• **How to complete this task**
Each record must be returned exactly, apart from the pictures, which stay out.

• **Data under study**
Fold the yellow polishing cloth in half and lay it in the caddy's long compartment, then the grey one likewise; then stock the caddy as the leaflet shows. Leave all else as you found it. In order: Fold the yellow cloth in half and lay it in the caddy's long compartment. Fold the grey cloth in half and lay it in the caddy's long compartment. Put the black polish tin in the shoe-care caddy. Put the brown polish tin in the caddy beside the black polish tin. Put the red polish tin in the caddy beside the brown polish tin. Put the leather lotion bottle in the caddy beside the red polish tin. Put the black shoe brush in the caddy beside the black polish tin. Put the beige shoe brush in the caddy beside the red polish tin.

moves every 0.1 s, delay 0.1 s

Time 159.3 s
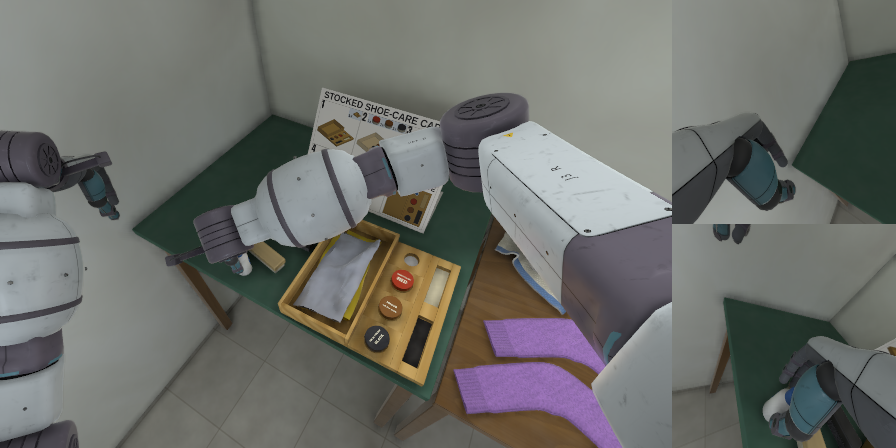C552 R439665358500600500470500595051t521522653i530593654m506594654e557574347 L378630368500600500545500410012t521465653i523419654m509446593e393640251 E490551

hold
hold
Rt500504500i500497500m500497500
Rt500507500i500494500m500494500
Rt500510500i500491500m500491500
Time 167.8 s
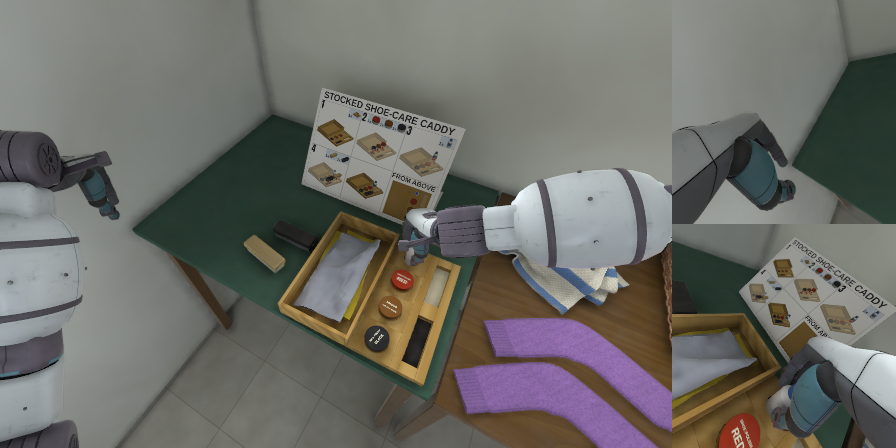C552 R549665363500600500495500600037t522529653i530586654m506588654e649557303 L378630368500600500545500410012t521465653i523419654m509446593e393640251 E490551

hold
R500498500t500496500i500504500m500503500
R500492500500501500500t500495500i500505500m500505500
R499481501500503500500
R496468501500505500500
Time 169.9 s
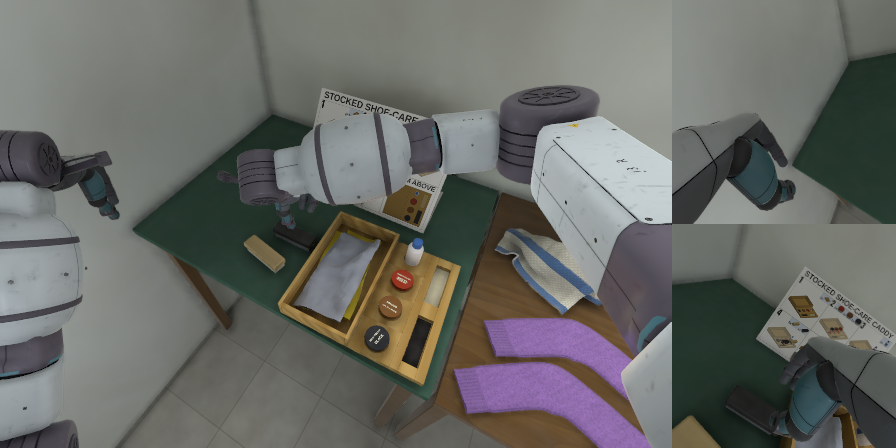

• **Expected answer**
Fold the yellow polishing cloth in half and lay it in the caddy's long compartment, then the grey one likewise; then stock the caddy as the leaflet shows. Leave all else as you found it. In order: Fold the yellow cloth in half and lay it in the caddy's long compartment. Fold the grey cloth in half and lay it in the caddy's long compartment. Put the black polish tin in the shoe-care caddy. Put the brown polish tin in the caddy beside the black polish tin. Put the red polish tin in the caddy beside the brown polish tin. Put the leather lotion bottle in the caddy beside the red polish tin. Put the black shoe brush in the caddy beside the black polish tin. Put the beige shoe brush in the caddy beside the red polish tin.

moves every 0.1 s, delay 0.1 s

Time 159.3 s
C552 R439665358500600500470500595051t521522653i530593654m506594654e557574347 L378630368500600500545500410012t521465653i523419654m509446593e393640251 E490551

hold
hold
Rt500504500i500497500m500497500
Rt500507500i500494500m500494500
Rt500510500i500491500m500491500
Time 167.8 s
C552 R549665363500600500495500600037t522529653i530586654m506588654e649557303 L378630368500600500545500410012t521465653i523419654m509446593e393640251 E490551

hold
R500498500t500496500i500504500m500503500
R500492500500501500500t500495500i500505500m500505500
R499481501500503500500
R496468501500505500500
Time 169.9 s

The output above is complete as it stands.